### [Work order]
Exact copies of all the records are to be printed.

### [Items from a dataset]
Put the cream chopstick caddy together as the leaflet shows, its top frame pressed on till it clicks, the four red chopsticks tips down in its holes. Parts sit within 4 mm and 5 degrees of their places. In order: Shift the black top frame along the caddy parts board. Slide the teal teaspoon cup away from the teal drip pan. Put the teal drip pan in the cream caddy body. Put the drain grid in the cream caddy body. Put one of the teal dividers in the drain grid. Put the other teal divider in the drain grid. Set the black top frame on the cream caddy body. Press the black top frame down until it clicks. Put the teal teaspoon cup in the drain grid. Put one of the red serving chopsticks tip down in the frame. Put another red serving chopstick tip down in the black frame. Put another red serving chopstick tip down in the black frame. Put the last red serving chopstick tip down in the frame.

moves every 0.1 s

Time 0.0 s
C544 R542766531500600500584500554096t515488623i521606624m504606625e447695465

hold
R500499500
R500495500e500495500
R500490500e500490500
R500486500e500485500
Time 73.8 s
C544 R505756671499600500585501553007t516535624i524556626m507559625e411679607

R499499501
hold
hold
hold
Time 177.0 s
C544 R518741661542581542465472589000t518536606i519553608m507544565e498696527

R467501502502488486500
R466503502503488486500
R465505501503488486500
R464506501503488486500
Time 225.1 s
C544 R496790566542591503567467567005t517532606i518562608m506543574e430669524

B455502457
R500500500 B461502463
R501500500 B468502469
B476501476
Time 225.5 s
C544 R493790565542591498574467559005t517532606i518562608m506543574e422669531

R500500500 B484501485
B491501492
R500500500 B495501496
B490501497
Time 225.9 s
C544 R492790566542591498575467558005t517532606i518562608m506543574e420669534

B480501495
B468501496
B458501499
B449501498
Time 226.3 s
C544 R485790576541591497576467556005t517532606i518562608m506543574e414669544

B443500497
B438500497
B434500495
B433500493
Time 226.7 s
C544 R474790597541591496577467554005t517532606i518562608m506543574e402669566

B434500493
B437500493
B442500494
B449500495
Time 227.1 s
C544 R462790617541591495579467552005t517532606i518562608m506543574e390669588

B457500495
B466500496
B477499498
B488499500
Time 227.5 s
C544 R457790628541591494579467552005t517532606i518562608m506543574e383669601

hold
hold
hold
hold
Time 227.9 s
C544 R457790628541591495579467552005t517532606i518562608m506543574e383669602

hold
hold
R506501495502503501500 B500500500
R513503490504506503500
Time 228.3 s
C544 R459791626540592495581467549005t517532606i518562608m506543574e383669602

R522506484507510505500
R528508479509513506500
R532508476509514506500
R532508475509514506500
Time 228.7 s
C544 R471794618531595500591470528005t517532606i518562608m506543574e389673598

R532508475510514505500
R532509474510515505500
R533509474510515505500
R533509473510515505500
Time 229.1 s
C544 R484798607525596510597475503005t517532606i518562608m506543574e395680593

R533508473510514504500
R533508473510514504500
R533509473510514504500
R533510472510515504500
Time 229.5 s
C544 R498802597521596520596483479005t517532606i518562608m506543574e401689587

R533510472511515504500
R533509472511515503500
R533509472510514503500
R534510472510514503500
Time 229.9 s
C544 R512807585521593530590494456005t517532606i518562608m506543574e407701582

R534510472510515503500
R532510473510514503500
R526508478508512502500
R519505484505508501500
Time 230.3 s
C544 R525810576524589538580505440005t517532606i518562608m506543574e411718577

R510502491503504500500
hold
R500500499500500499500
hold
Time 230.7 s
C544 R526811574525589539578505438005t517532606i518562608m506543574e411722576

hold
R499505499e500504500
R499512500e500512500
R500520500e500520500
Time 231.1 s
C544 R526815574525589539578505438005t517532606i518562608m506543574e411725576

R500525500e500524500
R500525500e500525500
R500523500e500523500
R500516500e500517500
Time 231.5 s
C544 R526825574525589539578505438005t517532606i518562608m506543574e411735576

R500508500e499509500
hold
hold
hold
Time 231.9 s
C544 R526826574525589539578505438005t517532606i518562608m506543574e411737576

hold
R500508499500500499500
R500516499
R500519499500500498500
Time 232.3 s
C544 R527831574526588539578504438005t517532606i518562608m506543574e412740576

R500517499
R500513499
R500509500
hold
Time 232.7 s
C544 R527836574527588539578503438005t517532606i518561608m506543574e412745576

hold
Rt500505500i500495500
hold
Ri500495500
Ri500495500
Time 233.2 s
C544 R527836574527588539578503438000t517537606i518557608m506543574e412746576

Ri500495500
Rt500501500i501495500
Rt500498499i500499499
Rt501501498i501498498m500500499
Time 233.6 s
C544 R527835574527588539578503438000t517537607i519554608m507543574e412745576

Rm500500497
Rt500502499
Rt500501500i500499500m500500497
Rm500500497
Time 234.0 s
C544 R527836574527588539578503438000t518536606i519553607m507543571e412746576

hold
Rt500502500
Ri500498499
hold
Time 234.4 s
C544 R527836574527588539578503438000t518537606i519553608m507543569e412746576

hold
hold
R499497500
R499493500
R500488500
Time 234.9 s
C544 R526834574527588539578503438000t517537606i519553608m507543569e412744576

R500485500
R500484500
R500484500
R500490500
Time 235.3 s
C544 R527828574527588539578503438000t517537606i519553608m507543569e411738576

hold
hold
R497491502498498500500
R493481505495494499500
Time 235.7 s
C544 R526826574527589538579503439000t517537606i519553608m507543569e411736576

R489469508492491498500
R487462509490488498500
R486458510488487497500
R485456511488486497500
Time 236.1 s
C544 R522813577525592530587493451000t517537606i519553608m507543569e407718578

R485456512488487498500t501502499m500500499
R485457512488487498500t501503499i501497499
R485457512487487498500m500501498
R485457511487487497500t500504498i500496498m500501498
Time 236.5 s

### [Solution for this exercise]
Put the cream chopstick caddy together as the leaflet shows, its top frame pressed on till it clicks, the four red chopsticks tips down in its holes. Parts sit within 4 mm and 5 degrees of their places. In order: Shift the black top frame along the caddy parts board. Slide the teal teaspoon cup away from the teal drip pan. Put the teal drip pan in the cream caddy body. Put the drain grid in the cream caddy body. Put one of the teal dividers in the drain grid. Put the other teal divider in the drain grid. Set the black top frame on the cream caddy body. Press the black top frame down until it clicks. Put the teal teaspoon cup in the drain grid. Put one of the red serving chopsticks tip down in the frame. Put another red serving chopstick tip down in the black frame. Put another red serving chopstick tip down in the black frame. Put the last red serving chopstick tip down in the frame.

moves every 0.1 s

Time 0.0 s
C544 R542766531500600500584500554096t515488623i521606624m504606625e447695465

hold
R500499500
R500495500e500495500
R500490500e500490500
R500486500e500485500
Time 73.8 s
C544 R505756671499600500585501553007t516535624i524556626m507559625e411679607

R499499501
hold
hold
hold
Time 177.0 s
C544 R518741661542581542465472589000t518536606i519553608m507544565e498696527

R467501502502488486500
R466503502503488486500
R465505501503488486500
R464506501503488486500
Time 225.1 s
C544 R496790566542591503567467567005t517532606i518562608m506543574e430669524

B455502457
R500500500 B461502463
R501500500 B468502469
B476501476
Time 225.5 s
C544 R493790565542591498574467559005t517532606i518562608m506543574e422669531

R500500500 B484501485
B491501492
R500500500 B495501496
B490501497
Time 225.9 s
C544 R492790566542591498575467558005t517532606i518562608m506543574e420669534

B480501495
B468501496
B458501499
B449501498
Time 226.3 s
C544 R485790576541591497576467556005t517532606i518562608m506543574e414669544

B443500497
B438500497
B434500495
B433500493
Time 226.7 s
C544 R474790597541591496577467554005t517532606i518562608m506543574e402669566

B434500493
B437500493
B442500494
B449500495
Time 227.1 s
C544 R462790617541591495579467552005t517532606i518562608m506543574e390669588

B457500495
B466500496
B477499498
B488499500
Time 227.5 s
C544 R457790628541591494579467552005t517532606i518562608m506543574e383669601

hold
hold
hold
hold
Time 227.9 s
C544 R457790628541591495579467552005t517532606i518562608m506543574e383669602

hold
hold
R506501495502503501500 B500500500
R513503490504506503500
Time 228.3 s
C544 R459791626540592495581467549005t517532606i518562608m506543574e383669602

R522506484507510505500
R528508479509513506500
R532508476509514506500
R532508475509514506500
Time 228.7 s
C544 R471794618531595500591470528005t517532606i518562608m506543574e389673598

R532508475510514505500
R532509474510515505500
R533509474510515505500
R533509473510515505500
Time 229.1 s
C544 R484798607525596510597475503005t517532606i518562608m506543574e395680593

R533508473510514504500
R533508473510514504500
R533509473510514504500
R533510472510515504500
Time 229.5 s
C544 R498802597521596520596483479005t517532606i518562608m506543574e401689587

R533510472511515504500
R533509472511515503500
R533509472510514503500
R534510472510514503500
Time 229.9 s
C544 R512807585521593530590494456005t517532606i518562608m506543574e407701582

R534510472510515503500
R532510473510514503500
R526508478508512502500
R519505484505508501500
Time 230.3 s
C544 R525810576524589538580505440005t517532606i518562608m506543574e411718577

R510502491503504500500
hold
R500500499500500499500
hold
Time 230.7 s
C544 R526811574525589539578505438005t517532606i518562608m506543574e411722576

hold
R499505499e500504500
R499512500e500512500
R500520500e500520500
Time 231.1 s
C544 R526815574525589539578505438005t517532606i518562608m506543574e411725576

R500525500e500524500
R500525500e500525500
R500523500e500523500
R500516500e500517500
Time 231.5 s
C544 R526825574525589539578505438005t517532606i518562608m506543574e411735576

R500508500e499509500
hold
hold
hold
Time 231.9 s
C544 R526826574525589539578505438005t517532606i518562608m506543574e411737576

hold
R500508499500500499500
R500516499
R500519499500500498500
Time 232.3 s
C544 R527831574526588539578504438005t517532606i518562608m506543574e412740576

R500517499
R500513499
R500509500
hold
Time 232.7 s
C544 R527836574527588539578503438005t517532606i518561608m506543574e412745576

hold
Rt500505500i500495500
hold
Ri500495500
Ri500495500
Time 233.2 s
C544 R527836574527588539578503438000t517537606i518557608m506543574e412746576

Ri500495500
Rt500501500i501495500
Rt500498499i500499499
Rt501501498i501498498m500500499
Time 233.6 s
C544 R527835574527588539578503438000t517537607i519554608m507543574e412745576

Rm500500497
Rt500502499
Rt500501500i500499500m500500497
Rm500500497
Time 234.0 s
C544 R527836574527588539578503438000t518536606i519553607m507543571e412746576

hold
Rt500502500
Ri500498499
hold
Time 234.4 s
C544 R527836574527588539578503438000t518537606i519553608m507543569e412746576

hold
hold
R499497500
R499493500
R500488500
Time 234.9 s
C544 R526834574527588539578503438000t517537606i519553608m507543569e412744576

R500485500
R500484500
R500484500
R500490500
Time 235.3 s
C544 R527828574527588539578503438000t517537606i519553608m507543569e411738576

hold
hold
R497491502498498500500
R493481505495494499500
Time 235.7 s
C544 R526826574527589538579503439000t517537606i519553608m507543569e411736576

R489469508492491498500
R487462509490488498500
R486458510488487497500
R485456511488486497500
Time 236.1 s
C544 R522813577525592530587493451000t517537606i519553608m507543569e407718578

R485456512488487498500t501502499m500500499
R485457512488487498500t501503499i501497499
R485457512487487498500m500501498
R485457511487487497500t500504498i500496498m500501498
Time 236.5 s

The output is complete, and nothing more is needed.